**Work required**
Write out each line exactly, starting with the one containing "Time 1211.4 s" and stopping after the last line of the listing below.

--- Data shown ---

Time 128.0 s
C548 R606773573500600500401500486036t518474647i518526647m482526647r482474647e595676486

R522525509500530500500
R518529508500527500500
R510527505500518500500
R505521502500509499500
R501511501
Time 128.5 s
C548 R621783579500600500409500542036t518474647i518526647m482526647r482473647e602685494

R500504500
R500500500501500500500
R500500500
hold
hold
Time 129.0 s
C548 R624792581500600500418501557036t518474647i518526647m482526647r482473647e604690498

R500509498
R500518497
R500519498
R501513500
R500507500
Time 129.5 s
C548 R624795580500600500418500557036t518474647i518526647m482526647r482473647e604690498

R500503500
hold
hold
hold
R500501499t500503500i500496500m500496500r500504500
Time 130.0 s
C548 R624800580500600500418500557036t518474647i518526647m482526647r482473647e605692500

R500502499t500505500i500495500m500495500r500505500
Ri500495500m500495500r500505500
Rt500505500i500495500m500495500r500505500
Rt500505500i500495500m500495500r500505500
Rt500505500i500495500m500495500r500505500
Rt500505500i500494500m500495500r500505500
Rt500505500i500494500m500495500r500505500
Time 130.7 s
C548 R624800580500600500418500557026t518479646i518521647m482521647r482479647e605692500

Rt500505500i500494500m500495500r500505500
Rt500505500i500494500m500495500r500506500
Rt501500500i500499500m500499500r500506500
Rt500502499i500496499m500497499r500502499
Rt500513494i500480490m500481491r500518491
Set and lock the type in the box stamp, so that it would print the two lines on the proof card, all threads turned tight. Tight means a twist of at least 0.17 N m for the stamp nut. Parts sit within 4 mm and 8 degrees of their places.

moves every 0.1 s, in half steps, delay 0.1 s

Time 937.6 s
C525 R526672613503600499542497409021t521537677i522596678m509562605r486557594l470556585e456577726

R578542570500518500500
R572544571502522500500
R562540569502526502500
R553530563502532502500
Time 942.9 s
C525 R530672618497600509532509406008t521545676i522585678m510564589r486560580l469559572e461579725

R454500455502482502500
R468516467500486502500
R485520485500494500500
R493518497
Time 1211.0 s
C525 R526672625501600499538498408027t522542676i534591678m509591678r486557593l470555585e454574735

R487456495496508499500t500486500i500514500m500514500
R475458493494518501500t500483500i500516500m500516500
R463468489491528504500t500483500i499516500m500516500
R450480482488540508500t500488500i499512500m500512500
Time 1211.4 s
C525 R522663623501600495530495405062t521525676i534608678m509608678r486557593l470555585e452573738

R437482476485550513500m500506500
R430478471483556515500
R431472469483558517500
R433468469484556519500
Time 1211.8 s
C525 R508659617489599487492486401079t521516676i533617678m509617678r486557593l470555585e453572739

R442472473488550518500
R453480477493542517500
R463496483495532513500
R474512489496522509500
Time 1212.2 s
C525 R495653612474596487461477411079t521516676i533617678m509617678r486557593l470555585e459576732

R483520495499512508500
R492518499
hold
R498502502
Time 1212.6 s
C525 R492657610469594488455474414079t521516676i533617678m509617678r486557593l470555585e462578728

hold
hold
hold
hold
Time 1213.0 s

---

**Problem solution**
Time 1211.4 s
C525 R522663623501600495530495405062t521525676i534608678m509608678r486557593l470555585e452573738

R437482476485550513500m500506500
R430478471483556515500
R431472469483558517500
R433468469484556519500
Time 1211.8 s
C525 R508659617489599487492486401079t521516676i533617678m509617678r486557593l470555585e453572739

R442472473488550518500
R453480477493542517500
R463496483495532513500
R474512489496522509500
Time 1212.2 s
C525 R495653612474596487461477411079t521516676i533617678m509617678r486557593l470555585e459576732

R483520495499512508500
R492518499
hold
R498502502
Time 1212.6 s
C525 R492657610469594488455474414079t521516676i533617678m509617678r486557593l470555585e462578728

hold
hold
hold
hold
Time 1213.0 s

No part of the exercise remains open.